前回はポリウレタンが入っている素材に気を付けてという内容でした。今回はその続きです。

②色んな素材が入っているものに注意

素材の話の記事で、それぞれに長所短所があって、適材適所がある。と書きました。
でも、短所を補い合うように異素材同士を混ぜ混ぜしたら、長所しかない糸ができるじゃん!
と考えてハイブリッドな糸、ハイブリッドな生地がたくさん開発されてきました。

例えば綿とポリエステルを混ぜた糸。
綿は乾きにくく、シワになりやすく、汗をよく吸う
ポリは乾きやすく、シワになりにくく、汗を吸わない

お互いの弱点を補完しあっている!!すんばらしいではないか!
というふうです。世の中にはいろいろな種類の素材が、様々な割合で混ぜられ洋服になって世の中にあふれています。

でも、でも、でも、私はこれは長持ちさせるという観点からみるとパーフェクトではないと思うのです。

やまんばの長持ち服

さて、そのお話の前にこれを見てください。

これ、やまんばのたんすから10年以上着ている服だけを出してみました。どんな素材があるか実際のところをまずは自分のもので確認。
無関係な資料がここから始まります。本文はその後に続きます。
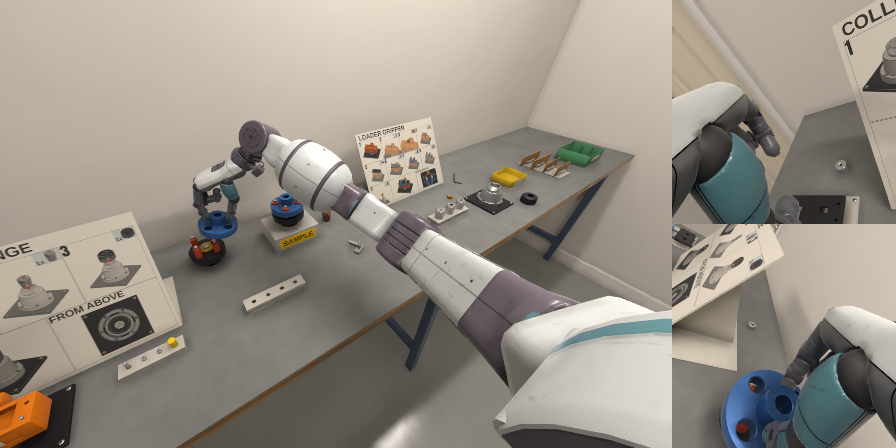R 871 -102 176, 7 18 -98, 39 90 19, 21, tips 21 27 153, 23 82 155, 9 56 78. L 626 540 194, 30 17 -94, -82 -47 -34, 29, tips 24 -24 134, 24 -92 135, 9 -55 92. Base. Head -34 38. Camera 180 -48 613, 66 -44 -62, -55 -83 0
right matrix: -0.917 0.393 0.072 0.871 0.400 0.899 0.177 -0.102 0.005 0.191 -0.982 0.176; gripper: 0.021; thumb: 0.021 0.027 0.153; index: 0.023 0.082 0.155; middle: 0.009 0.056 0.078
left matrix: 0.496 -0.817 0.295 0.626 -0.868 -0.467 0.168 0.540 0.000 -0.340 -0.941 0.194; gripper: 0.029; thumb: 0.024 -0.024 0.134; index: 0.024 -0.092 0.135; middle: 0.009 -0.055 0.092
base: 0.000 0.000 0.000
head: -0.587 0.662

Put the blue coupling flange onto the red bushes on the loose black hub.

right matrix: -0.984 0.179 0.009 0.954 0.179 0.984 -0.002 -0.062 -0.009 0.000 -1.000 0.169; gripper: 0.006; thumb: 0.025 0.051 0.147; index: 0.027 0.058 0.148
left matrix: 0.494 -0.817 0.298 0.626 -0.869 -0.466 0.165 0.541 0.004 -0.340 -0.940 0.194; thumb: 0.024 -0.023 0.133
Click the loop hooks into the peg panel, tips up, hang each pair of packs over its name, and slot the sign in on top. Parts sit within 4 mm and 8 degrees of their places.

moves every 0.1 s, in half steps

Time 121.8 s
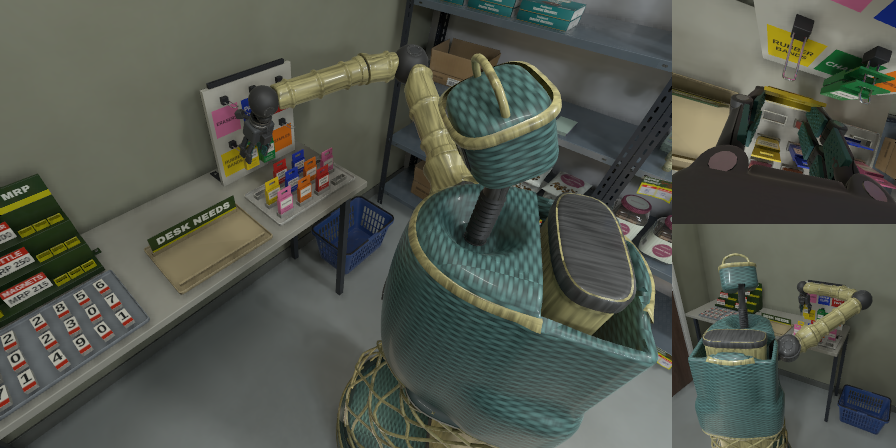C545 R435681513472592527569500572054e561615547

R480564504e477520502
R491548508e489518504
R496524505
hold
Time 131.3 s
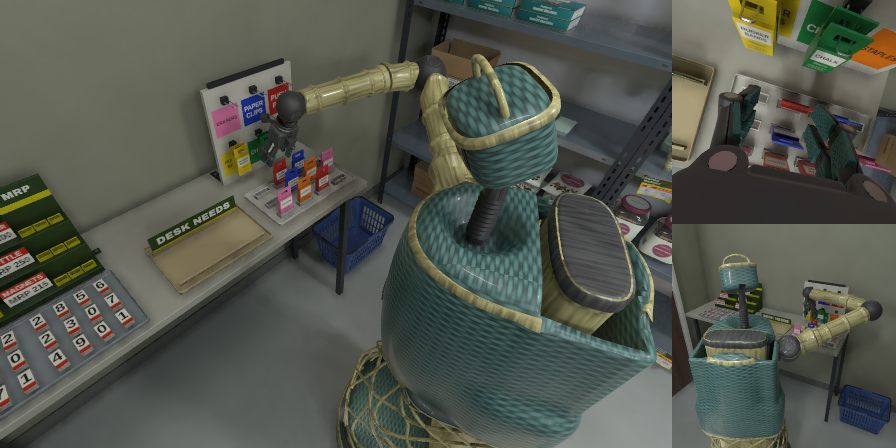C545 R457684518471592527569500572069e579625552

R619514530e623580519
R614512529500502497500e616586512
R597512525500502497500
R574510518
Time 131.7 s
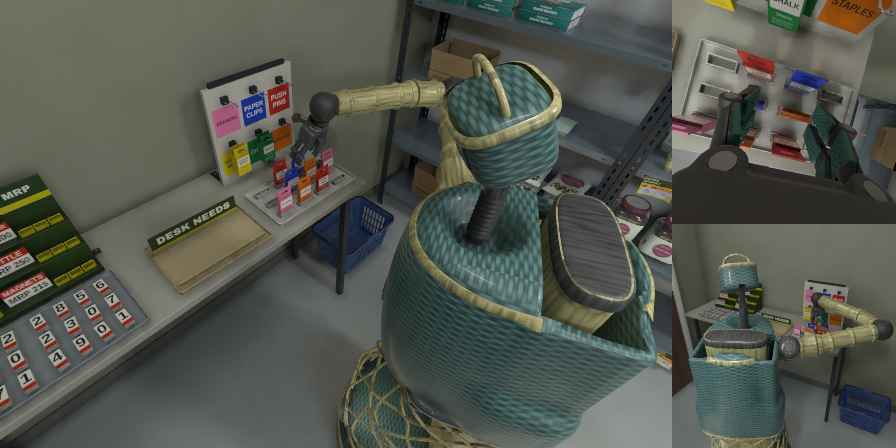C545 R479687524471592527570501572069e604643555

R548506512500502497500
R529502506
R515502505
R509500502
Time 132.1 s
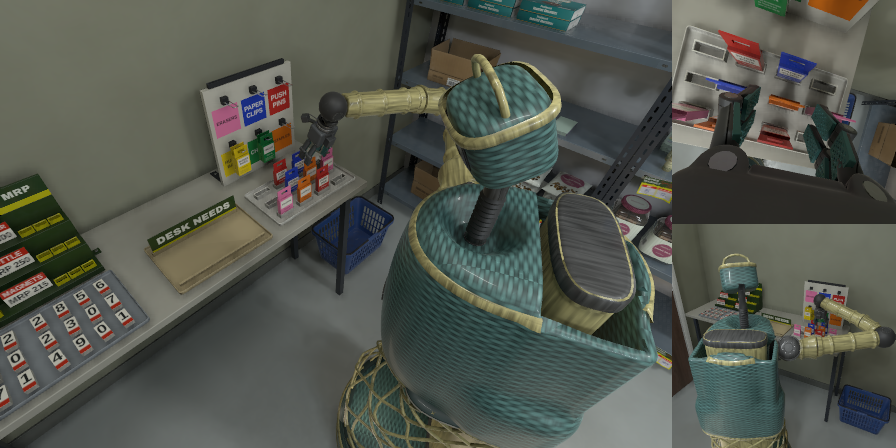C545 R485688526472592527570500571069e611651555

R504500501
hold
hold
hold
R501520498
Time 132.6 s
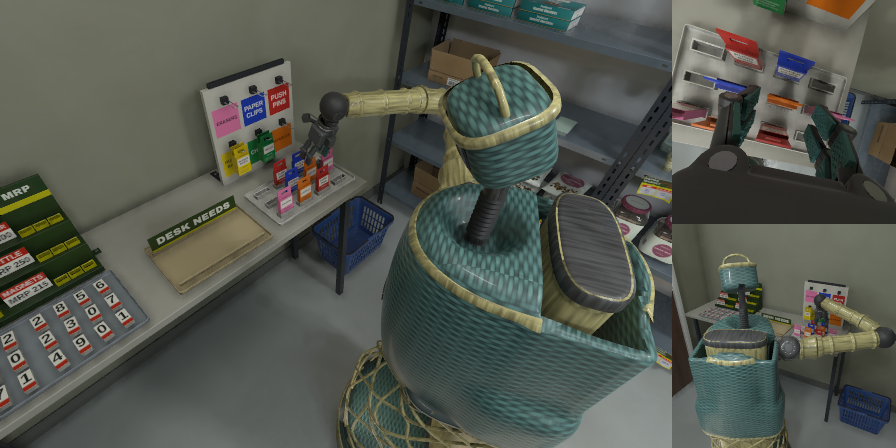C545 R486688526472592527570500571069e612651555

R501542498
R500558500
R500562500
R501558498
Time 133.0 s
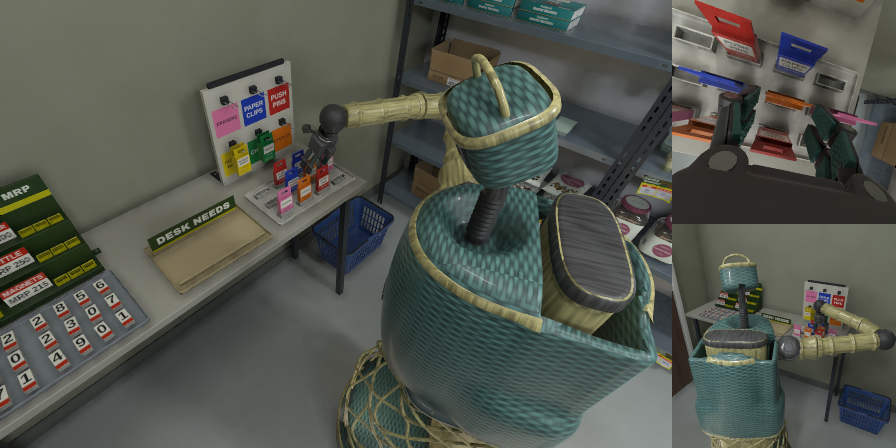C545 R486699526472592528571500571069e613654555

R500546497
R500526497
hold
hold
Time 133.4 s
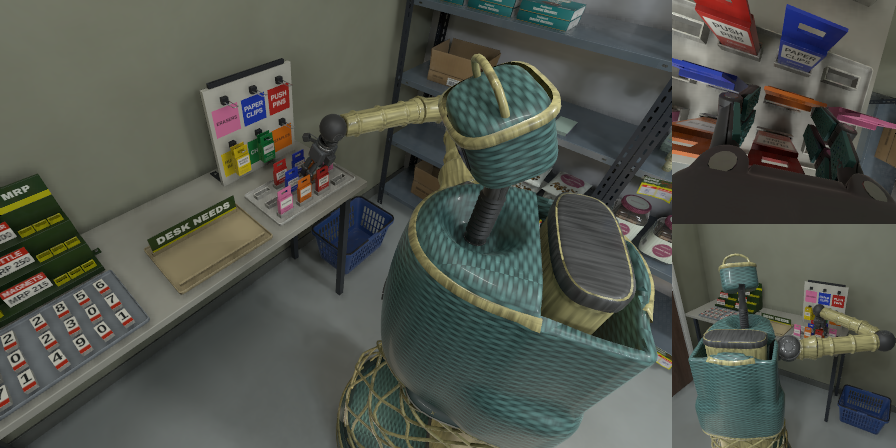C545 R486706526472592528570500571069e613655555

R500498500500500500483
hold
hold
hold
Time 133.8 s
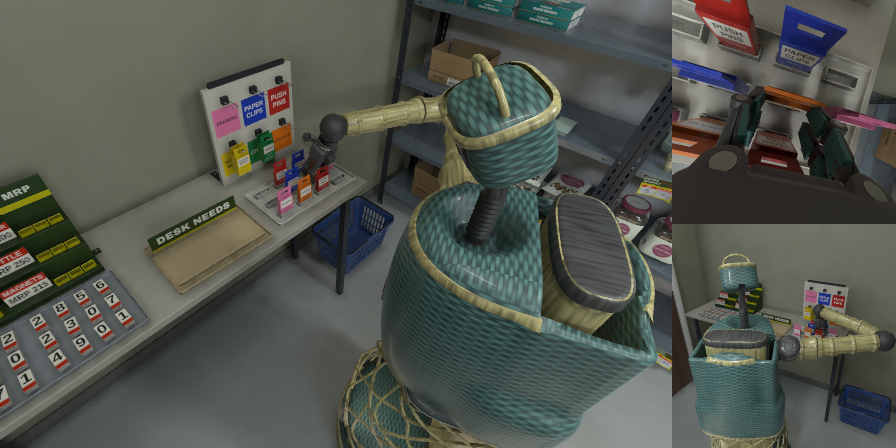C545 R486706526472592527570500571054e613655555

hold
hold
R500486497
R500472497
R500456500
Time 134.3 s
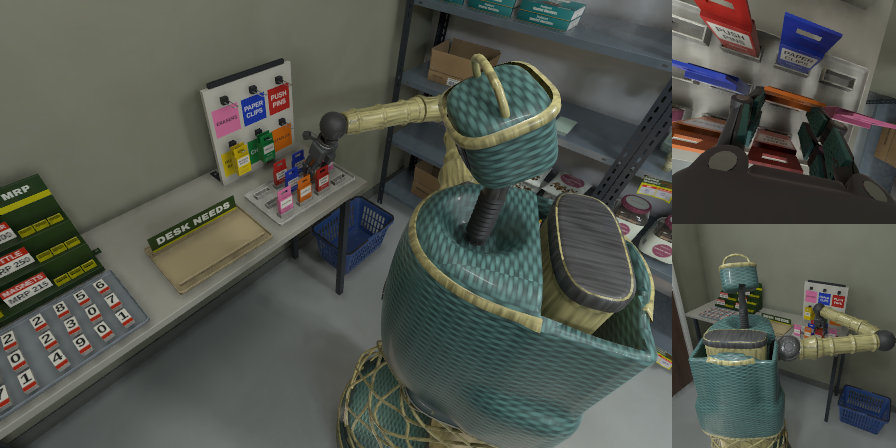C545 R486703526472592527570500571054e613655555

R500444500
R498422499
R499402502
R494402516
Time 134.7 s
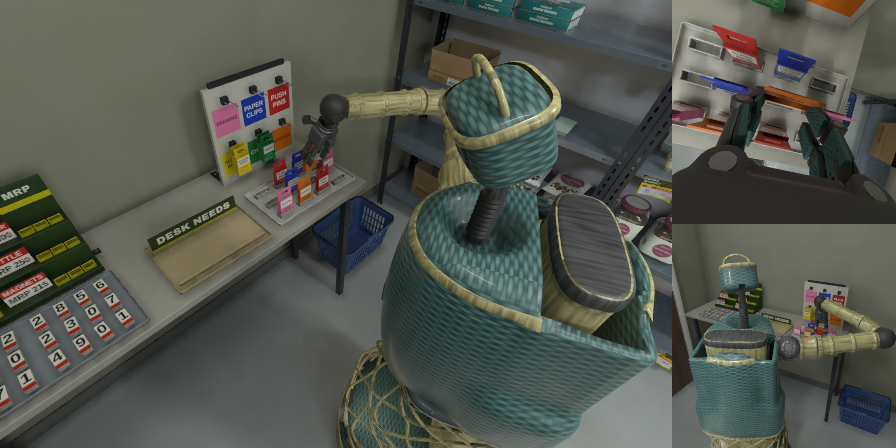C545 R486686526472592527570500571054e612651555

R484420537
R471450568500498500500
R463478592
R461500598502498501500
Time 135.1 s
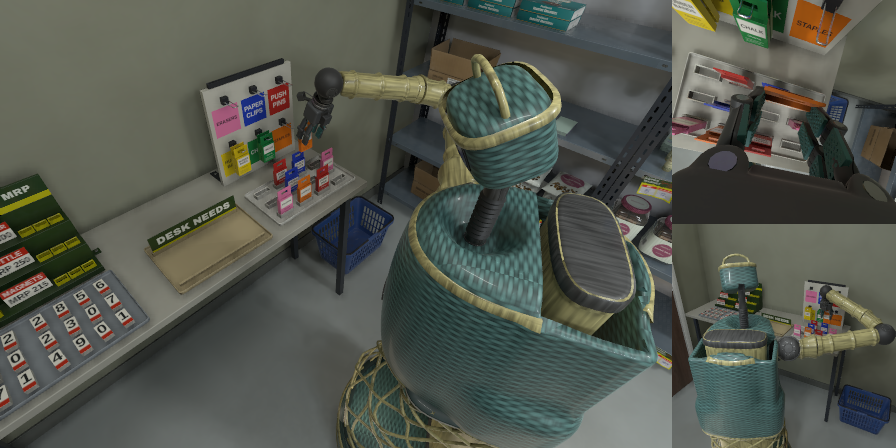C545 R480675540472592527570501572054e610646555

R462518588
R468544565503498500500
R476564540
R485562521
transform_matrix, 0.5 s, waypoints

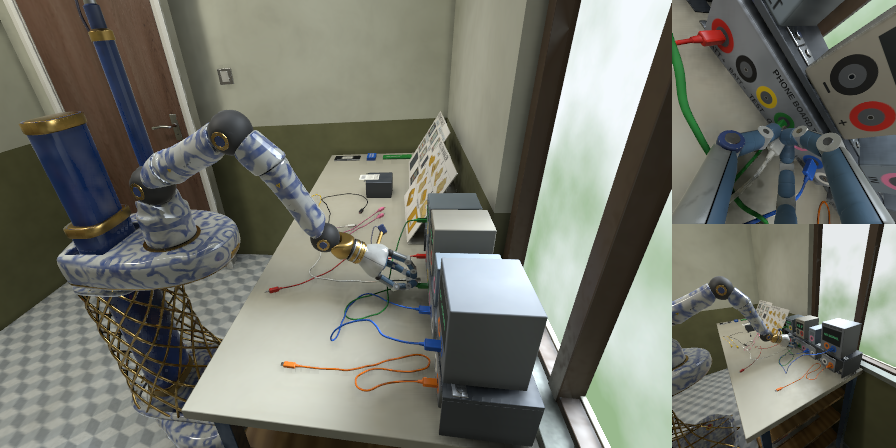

10年前といえば社会人山岳会にすでに入って本格的に登山をしていた頃です。その頃には登山服が購入する服の半数以上を占めており、山で着れなくなった服をおろして平地で着る様になっていました。(山の人たぶんみんなそうだよね??)なのでかなり山服が多いです。

山服。赤いダウンは表ポリ100%で、中はダウン100%。フリース、短パンはポリ100%、レインウェアはナイロン100%

普段着の綿100%のパンツ、Tシャツ、シャツ、ワンピース、ウール100%の登山ニット帽とタイツ。外国のお土産で買ったアクリル100%の靴下

山服のポリウレタンとナイロンまたはポリエステルの交編(違う素材の糸を一緒に編む事)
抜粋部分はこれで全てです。